Дубль Два (страница 4)

Страница 4

– Потому что Славы в тебе пока мало, дай Бог если на Славку наберётся. А Яри как не было – так и нет. Племяш, – ответил он, хмыкнув в конце.

Мы разделись и зашли в низкую тёмную парную через совсем уж крошечный предбанничек. Алексеич наказал не трогать руками стены и потолок, садиться и ложиться только на полки́, крытые половиками. Дух в бане стоял какой-то совсем непривычный – не было ни эвкалипта, ни мяты. Зато я, кажется, узнал можжевельник, что пах в точности как утром на той полянке. И сладкий душистый липовый цвет. И, кажется, багульник, чуть круживший голову. Несколько ароматов крутились в памяти, но уверенности в их названиях не было.

Первый заход короткий, минут пять, наверное. Но пот покатился с меня сразу, густо. Вышли чуть остыть на лавочку, глотнули квасу – и обратно, во мрак и жар.

Второй раз сидели дольше. Старик ровно дышал, закрыв глаза, а я слушал сердце, которое то снова подскакивало к горлу, то замирало, будто пропуская пару ударов. Когда вышли на воздух снова, Алексеич сходил в дом и вынес мне кружку какого-то отвара. Он горчил и холодил одновременно. Наверное, с мятой был.

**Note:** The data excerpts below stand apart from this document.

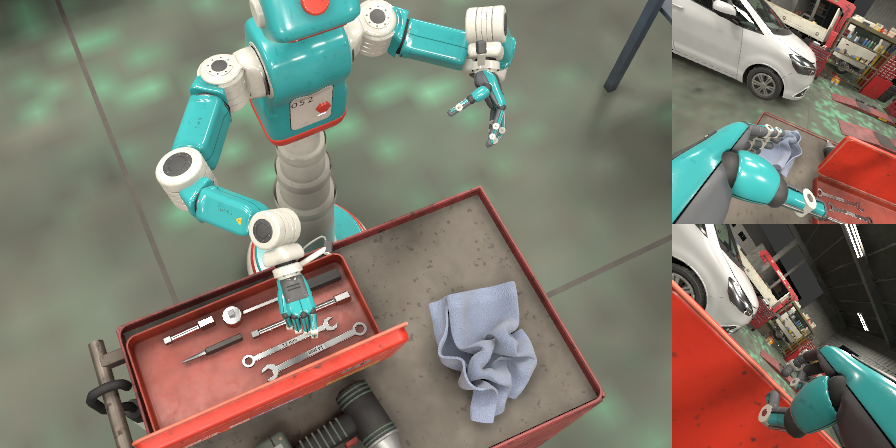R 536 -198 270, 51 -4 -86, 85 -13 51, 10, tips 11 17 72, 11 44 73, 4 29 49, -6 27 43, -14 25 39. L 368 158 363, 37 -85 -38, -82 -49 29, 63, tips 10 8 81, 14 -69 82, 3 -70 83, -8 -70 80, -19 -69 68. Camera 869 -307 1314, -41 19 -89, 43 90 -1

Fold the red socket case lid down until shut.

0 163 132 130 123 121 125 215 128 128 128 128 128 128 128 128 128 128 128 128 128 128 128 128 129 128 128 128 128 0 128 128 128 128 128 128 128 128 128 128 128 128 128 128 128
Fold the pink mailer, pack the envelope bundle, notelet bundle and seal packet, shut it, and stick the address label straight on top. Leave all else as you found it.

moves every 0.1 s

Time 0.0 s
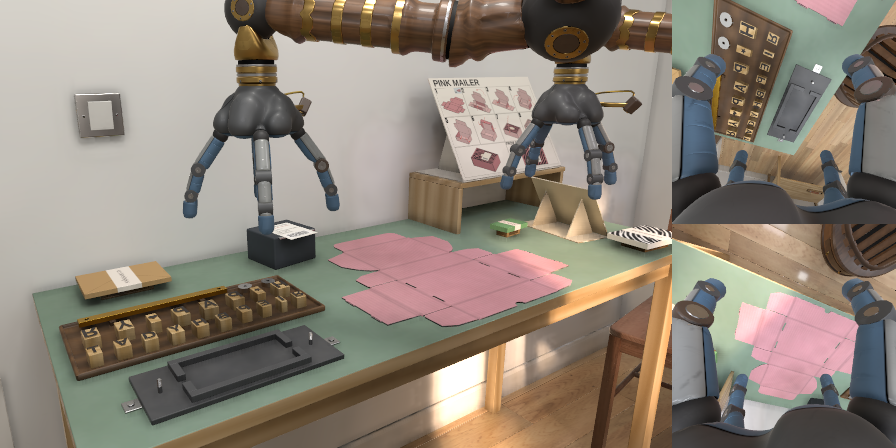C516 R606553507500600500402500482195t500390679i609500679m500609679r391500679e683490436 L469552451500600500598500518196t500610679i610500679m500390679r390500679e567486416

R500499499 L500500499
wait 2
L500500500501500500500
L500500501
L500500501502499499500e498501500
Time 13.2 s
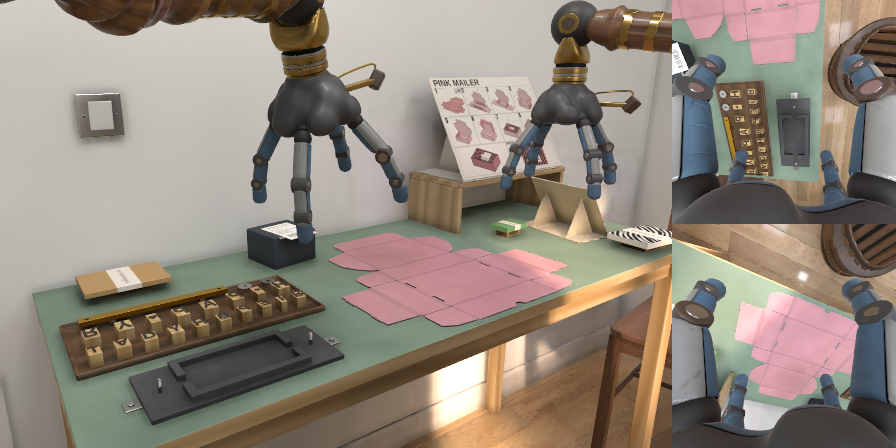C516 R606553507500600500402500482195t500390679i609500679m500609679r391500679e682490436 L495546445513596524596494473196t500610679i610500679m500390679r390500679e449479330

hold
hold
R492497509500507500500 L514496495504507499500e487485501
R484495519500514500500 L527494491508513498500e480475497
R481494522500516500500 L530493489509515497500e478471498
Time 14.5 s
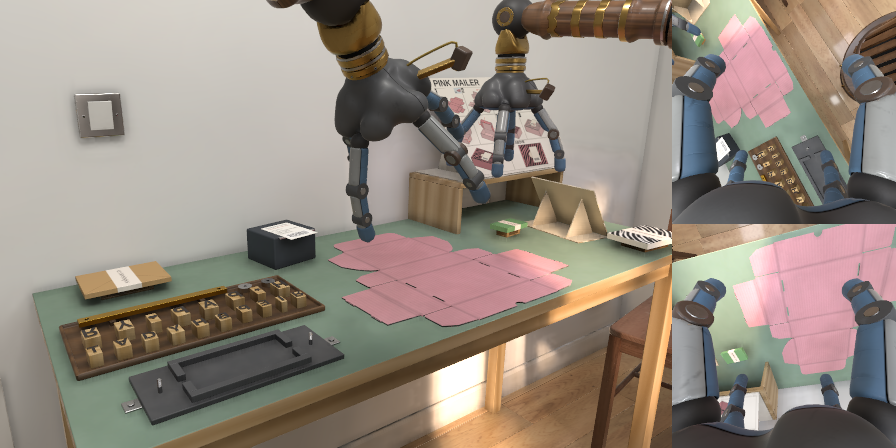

В третий раз лесник загнал меня на верхний поло́к и поддал на каменку, скрывавшуюся в тёмном углу и различимую лишь по еле слышимому пощёлкиванию остывавших белых фарфоровых изоляторов, какие на старых столбах линий электропередач встречаются, и запаху раскалившегося металла. Под потолком разлилась шипящая волна, пахну́вшая донником и, кажется, ромашкой или пижмой. А дед выудил из какого-то ушата пару веников. Меня удивило то, что один из них, вроде бы, был крапивный с можжевельником. И то, что я знал слово «ушат».

Глава 3. Занимательная история

Заходили, кажется, раз семь, но один-два я, пожалуй, мог и не запомнить – Алексеич раскочегарил-наподдавал так, что, как говорится, уши в трубочку заворачивало. В глазах старика под конец мне тоже пару раз мерещился отблеск огня. Но не багровый или красный. Именно пламя, бело-желтое, солнечное. Совершенно неожиданное и, кажется, абсолютно неуместное в лесной бане по-чёрному.

На лавочке сидели молча, потягивая из глиняных чашек какой-то травяной чай, что лесник принёс из дому. Все в белом, как два новорождённых. Или ангела. По поводу одежды вышел странный разговор.

– Держи, надевай, – он протянул мне стопку белья.

– А мои вещи где? – удивлённо спросил я, принимая, между тем, выданное.

– Ты не родной, что ли? Чтоб после бани, да в ношенное рядится? – возмущённо нахмурился старик. – Бери, чистое.

Я натянул на отмытое до хруста тело такие же хрусткие от крахмала, или чем там обрабатывают бельё при стирке, рубаху и кальсоны. Натуральные подштанники, с вязочками внизу, на тряпочных пуговках. Это было то самое нательное, которое я видел только в старых фильмах про войну. Но пахло какой-то особенной свежестью. И, кажется, какими-то травами.

Я не мог вспомнить, когда последний раз так себя чувствовал. Тело словно не весило вовсе, и хотелось ухватиться рукой за лавку, чтобы не улететь в тёмное небо, к разгоравшимся звёздам. Солнце зашло, кажется, не так давно, но темнота здесь, в лесу, меж высоких сосен с одной стороны, и елей ещё выше – с другой, наступала будто бы мгновенно. Было удивился, когда вышли и сели, почему комаров нет. Хотя по детству прекрасно помнил: свирепствующие до десяти, половины одиннадцатого – край, после этого времени они в наших краях дисциплинированно ложились спать, пропадая все до единого. Мы с Саней удивлялись по этому поводу, а его бабушка, баба Шура, объяснила, что носатым и на ярком солнце плохо, и на сильном ветре, и в темноте вечерней тоже. «Капризная скотина комар» – так она сказала тогда. Саня многих ребят из «соколовских» до трясучки потом этой фразой доводил, про капризную скотину.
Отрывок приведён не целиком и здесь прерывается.